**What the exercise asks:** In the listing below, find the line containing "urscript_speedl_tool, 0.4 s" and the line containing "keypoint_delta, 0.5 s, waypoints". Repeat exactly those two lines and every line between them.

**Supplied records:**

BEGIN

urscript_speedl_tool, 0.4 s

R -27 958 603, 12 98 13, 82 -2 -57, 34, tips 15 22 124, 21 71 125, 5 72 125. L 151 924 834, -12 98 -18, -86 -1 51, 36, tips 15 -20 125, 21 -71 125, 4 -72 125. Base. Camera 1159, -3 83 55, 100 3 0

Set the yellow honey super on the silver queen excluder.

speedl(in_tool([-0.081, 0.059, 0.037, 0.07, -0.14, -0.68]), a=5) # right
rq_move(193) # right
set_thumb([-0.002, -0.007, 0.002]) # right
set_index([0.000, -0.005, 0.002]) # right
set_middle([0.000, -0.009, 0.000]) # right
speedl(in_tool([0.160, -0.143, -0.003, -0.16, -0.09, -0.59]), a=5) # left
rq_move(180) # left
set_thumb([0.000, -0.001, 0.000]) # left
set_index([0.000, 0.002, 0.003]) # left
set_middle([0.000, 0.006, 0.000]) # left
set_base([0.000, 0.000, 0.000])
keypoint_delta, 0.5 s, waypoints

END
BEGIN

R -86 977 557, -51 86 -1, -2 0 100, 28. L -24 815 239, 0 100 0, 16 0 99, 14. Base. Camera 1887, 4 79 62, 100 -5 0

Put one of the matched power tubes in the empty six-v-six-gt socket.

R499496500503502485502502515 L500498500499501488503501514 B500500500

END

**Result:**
urscript_speedl_tool, 0.4 s

R -27 958 603, 12 98 13, 82 -2 -57, 34, tips 15 22 124, 21 71 125, 5 72 125. L 151 924 834, -12 98 -18, -86 -1 51, 36, tips 15 -20 125, 21 -71 125, 4 -72 125. Base. Camera 1159, -3 83 55, 100 3 0

Set the yellow honey super on the silver queen excluder.

speedl(in_tool([-0.081, 0.059, 0.037, 0.07, -0.14, -0.68]), a=5) # right
rq_move(193) # right
set_thumb([-0.002, -0.007, 0.002]) # right
set_index([0.000, -0.005, 0.002]) # right
set_middle([0.000, -0.009, 0.000]) # right
speedl(in_tool([0.160, -0.143, -0.003, -0.16, -0.09, -0.59]), a=5) # left
rq_move(180) # left
set_thumb([0.000, -0.001, 0.000]) # left
set_index([0.000, 0.002, 0.003]) # left
set_middle([0.000, 0.006, 0.000]) # left
set_base([0.000, 0.000, 0.000])
keypoint_delta, 0.5 s, waypoints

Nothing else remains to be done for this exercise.